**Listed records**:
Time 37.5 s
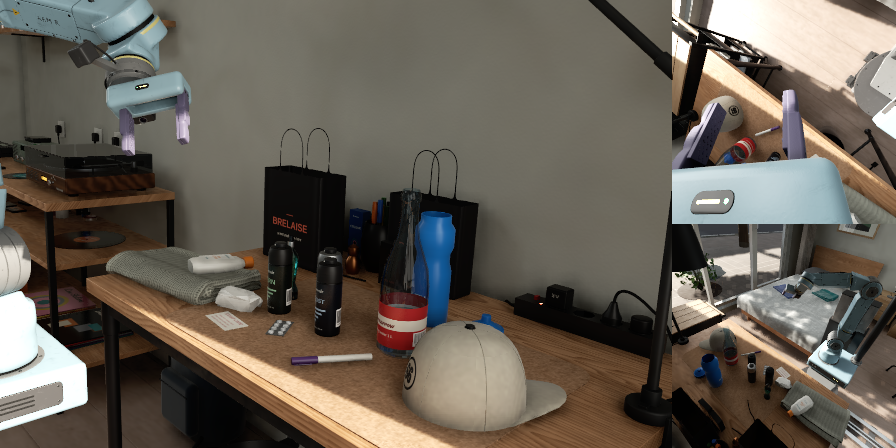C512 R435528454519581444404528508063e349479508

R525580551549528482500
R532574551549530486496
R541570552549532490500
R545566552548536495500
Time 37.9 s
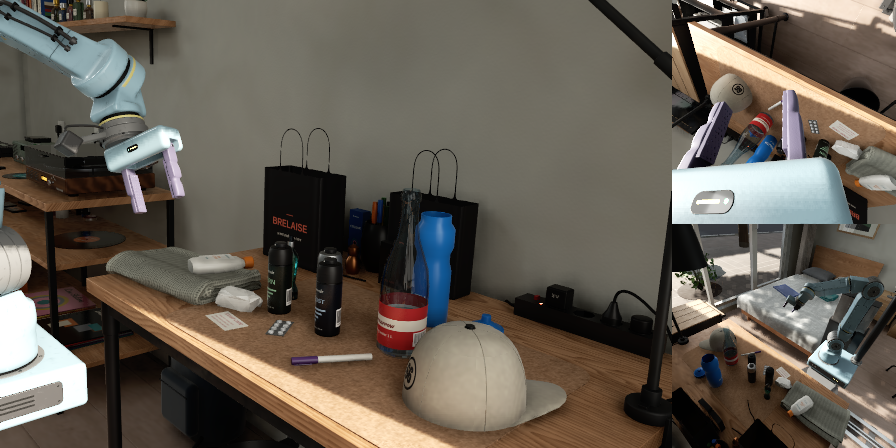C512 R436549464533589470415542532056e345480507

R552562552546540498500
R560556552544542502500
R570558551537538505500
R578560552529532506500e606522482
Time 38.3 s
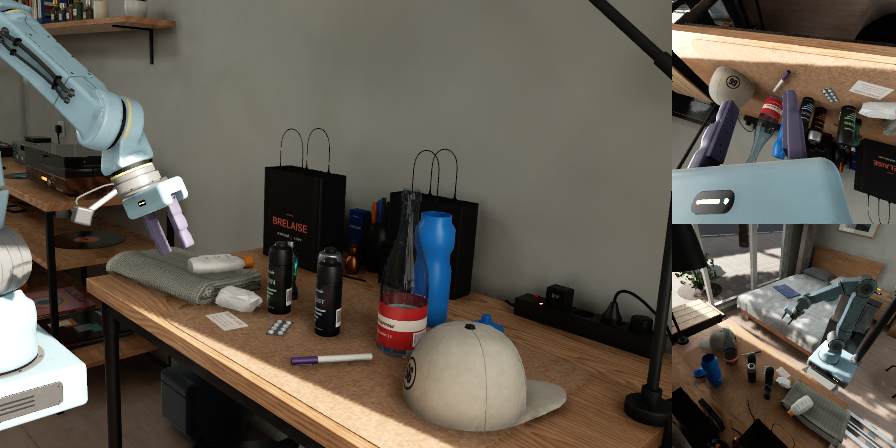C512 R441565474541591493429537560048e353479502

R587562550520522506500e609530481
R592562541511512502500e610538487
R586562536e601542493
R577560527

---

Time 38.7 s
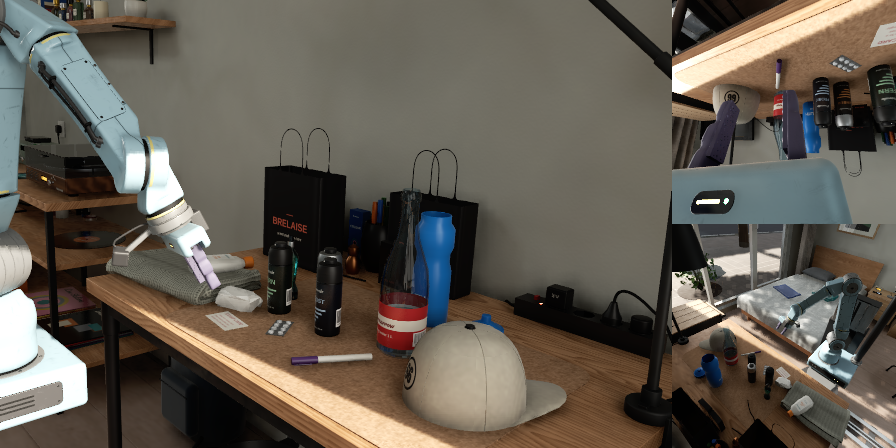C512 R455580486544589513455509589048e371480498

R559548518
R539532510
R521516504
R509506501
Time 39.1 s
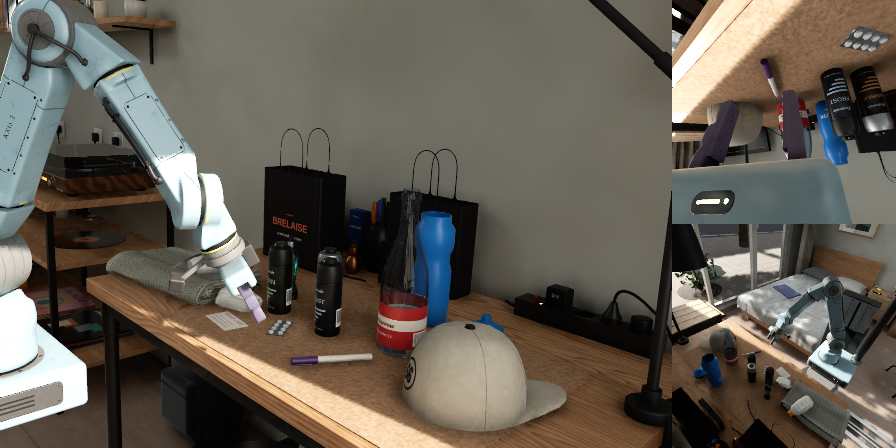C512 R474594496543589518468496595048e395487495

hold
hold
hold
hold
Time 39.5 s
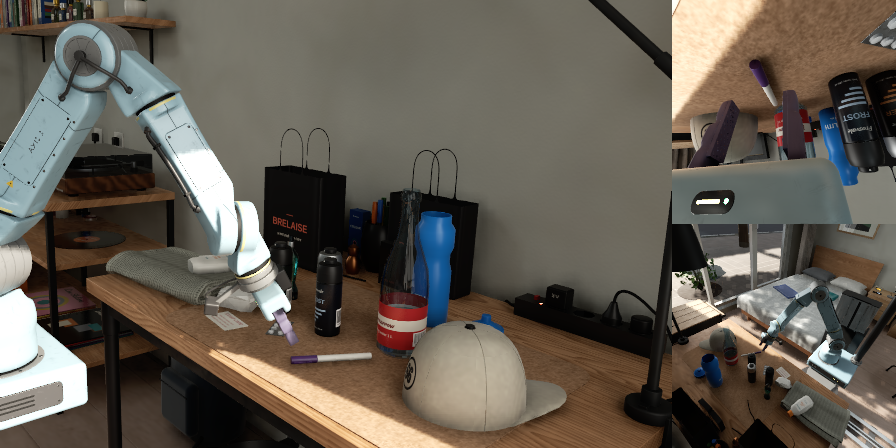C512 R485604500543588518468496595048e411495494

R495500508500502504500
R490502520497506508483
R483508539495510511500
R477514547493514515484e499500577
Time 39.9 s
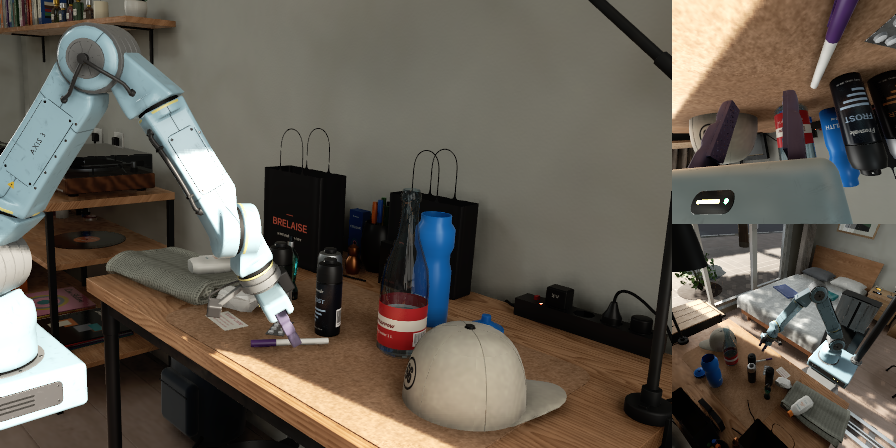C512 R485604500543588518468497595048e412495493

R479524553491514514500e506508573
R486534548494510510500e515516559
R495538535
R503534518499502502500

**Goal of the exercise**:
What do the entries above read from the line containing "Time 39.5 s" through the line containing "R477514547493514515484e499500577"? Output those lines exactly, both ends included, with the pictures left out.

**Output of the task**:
Time 39.5 s
C512 R485604500543588518468496595048e411495494

R495500508500502504500
R490502520497506508483
R483508539495510511500
R477514547493514515484e499500577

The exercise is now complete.